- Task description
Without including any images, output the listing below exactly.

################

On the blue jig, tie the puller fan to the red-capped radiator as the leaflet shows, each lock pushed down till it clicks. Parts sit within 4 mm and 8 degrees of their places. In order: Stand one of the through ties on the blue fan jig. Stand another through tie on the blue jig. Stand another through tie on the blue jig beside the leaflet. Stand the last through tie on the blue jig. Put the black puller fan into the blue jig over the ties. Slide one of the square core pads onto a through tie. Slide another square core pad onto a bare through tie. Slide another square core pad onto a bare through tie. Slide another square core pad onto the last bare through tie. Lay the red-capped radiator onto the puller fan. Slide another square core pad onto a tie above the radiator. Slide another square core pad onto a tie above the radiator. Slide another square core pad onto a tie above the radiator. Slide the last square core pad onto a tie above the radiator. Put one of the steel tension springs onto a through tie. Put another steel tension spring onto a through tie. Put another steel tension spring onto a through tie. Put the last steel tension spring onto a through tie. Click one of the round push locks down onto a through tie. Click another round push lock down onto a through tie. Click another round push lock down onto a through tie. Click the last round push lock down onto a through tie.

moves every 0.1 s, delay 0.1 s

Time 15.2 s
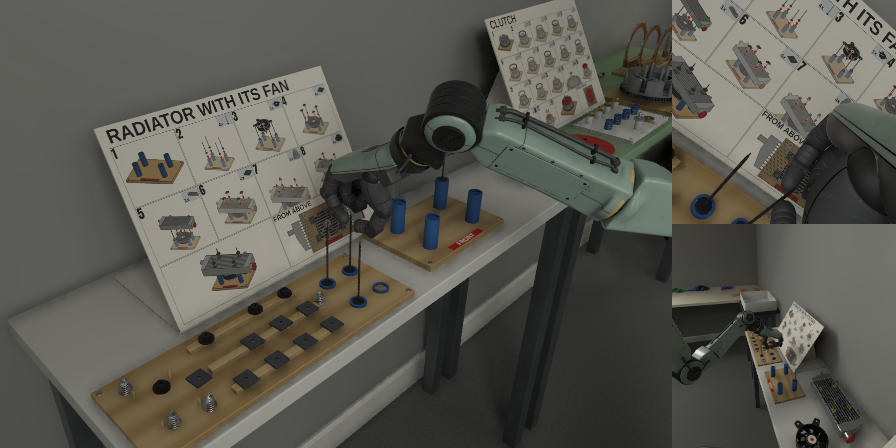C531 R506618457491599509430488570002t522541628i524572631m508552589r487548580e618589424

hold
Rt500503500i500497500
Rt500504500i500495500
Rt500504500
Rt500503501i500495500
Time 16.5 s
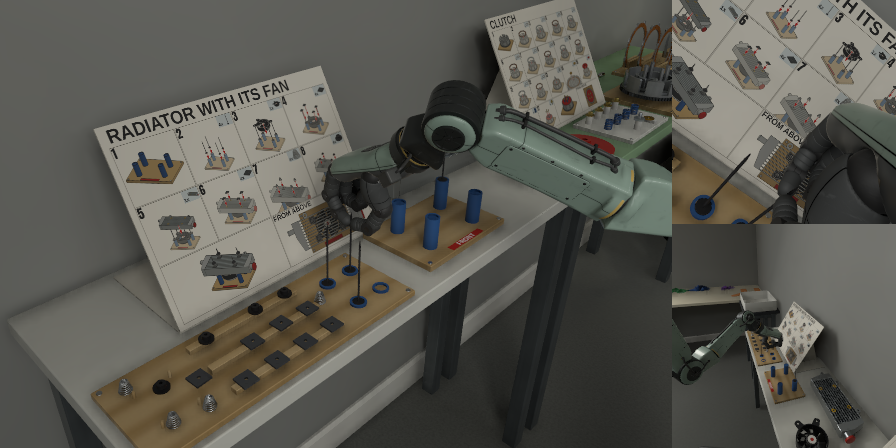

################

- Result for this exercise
On the blue jig, tie the puller fan to the red-capped radiator as the leaflet shows, each lock pushed down till it clicks. Parts sit within 4 mm and 8 degrees of their places. In order: Stand one of the through ties on the blue fan jig. Stand another through tie on the blue jig. Stand another through tie on the blue jig beside the leaflet. Stand the last through tie on the blue jig. Put the black puller fan into the blue jig over the ties. Slide one of the square core pads onto a through tie. Slide another square core pad onto a bare through tie. Slide another square core pad onto a bare through tie. Slide another square core pad onto the last bare through tie. Lay the red-capped radiator onto the puller fan. Slide another square core pad onto a tie above the radiator. Slide another square core pad onto a tie above the radiator. Slide another square core pad onto a tie above the radiator. Slide the last square core pad onto a tie above the radiator. Put one of the steel tension springs onto a through tie. Put another steel tension spring onto a through tie. Put another steel tension spring onto a through tie. Put the last steel tension spring onto a through tie. Click one of the round push locks down onto a through tie. Click another round push lock down onto a through tie. Click another round push lock down onto a through tie. Click the last round push lock down onto a through tie.

moves every 0.1 s, delay 0.1 s

Time 15.2 s
C531 R506618457491599509430488570002t522541628i524572631m508552589r487548580e618589424

hold
Rt500503500i500497500
Rt500504500i500495500
Rt500504500
Rt500503501i500495500
Time 16.5 s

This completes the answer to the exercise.